Shifting from data overload to meaningful evidence
It was after a leadership team meeting—where all the data looked great—that a deputy pulled me aside and said: “Our numbers are strong, but the staff are exhausted. Something’s slipping—and I don’t think it’s showing up in the reports.”
That line stuck with me, because I’ve heard it before—too many times. We’re not ignoring culture, we’re just not measuring it. And when we don’t measure it, we assume it’s fine—until it’s not.
The comfort of counting
Education systems are data-rich.
- Attendance
- Suspensions
- Academic achievement
- Staff survey scores
We’ve been trained to manage what's visible. But as I unpacked in Leadership in Triage, schools often operate in crisis loops that reward fast reporting more than deep leadership. And as I shared in Glorifying Overwork, many leaders are quietly celebrated for burnout-level commitment, while no one asks what it’s costing the team underneath.
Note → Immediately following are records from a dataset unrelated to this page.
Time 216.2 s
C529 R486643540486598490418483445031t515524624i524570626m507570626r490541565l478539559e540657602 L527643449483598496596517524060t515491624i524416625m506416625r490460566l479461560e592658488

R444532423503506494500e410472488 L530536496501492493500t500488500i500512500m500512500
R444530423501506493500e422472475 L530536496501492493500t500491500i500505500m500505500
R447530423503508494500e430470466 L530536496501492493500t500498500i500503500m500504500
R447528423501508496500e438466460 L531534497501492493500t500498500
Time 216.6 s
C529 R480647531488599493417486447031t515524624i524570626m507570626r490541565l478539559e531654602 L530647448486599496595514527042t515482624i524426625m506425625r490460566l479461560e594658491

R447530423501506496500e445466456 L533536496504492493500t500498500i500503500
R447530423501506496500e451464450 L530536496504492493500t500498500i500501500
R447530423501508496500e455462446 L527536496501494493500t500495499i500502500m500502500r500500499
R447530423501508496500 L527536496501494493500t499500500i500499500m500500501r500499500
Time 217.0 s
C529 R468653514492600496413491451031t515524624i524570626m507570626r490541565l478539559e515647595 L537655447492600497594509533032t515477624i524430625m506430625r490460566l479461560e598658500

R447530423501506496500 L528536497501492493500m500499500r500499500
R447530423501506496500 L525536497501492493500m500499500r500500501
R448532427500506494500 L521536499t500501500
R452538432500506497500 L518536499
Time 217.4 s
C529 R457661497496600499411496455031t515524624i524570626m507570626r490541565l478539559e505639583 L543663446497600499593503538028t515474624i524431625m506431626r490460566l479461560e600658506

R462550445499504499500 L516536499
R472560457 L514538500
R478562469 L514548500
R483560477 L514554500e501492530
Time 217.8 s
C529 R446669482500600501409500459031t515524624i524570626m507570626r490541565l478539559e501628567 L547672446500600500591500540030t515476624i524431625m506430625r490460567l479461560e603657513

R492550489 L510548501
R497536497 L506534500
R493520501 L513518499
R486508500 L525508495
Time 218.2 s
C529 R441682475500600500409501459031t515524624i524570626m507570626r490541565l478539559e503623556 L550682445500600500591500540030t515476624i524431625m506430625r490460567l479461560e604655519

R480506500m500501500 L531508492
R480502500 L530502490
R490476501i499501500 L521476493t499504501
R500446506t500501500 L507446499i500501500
Here’s the truth: If we only measure what’s easy to count, we end up managing what matters least.
The challenge isn’t that we’re tracking the wrong things—it’s that we’re stopping there. With this in mind, let’s explore three truths that have reshaped how the most intentional school leaders I work with are measuring success.
Truth 1: Outputs ≠ Health
A school I consulted with had a comprehensive improvement dashboard—27 KPIs updated monthly. But when I asked, “How are you measuring trust in the leadership team?”, the answer was silence. Eventually someone said, “We just get a feel for that.”
That’s not unusual—it’s systemic. We’re conditioned to measure lagging indicators—data that shows up after the culture’s already shifted. But what drives the work isn’t test scores; it’s trust, engagement, and emotional energy.
Many leaders are celebrated for burnout-level commitment ... no one asks what it’s costing the team.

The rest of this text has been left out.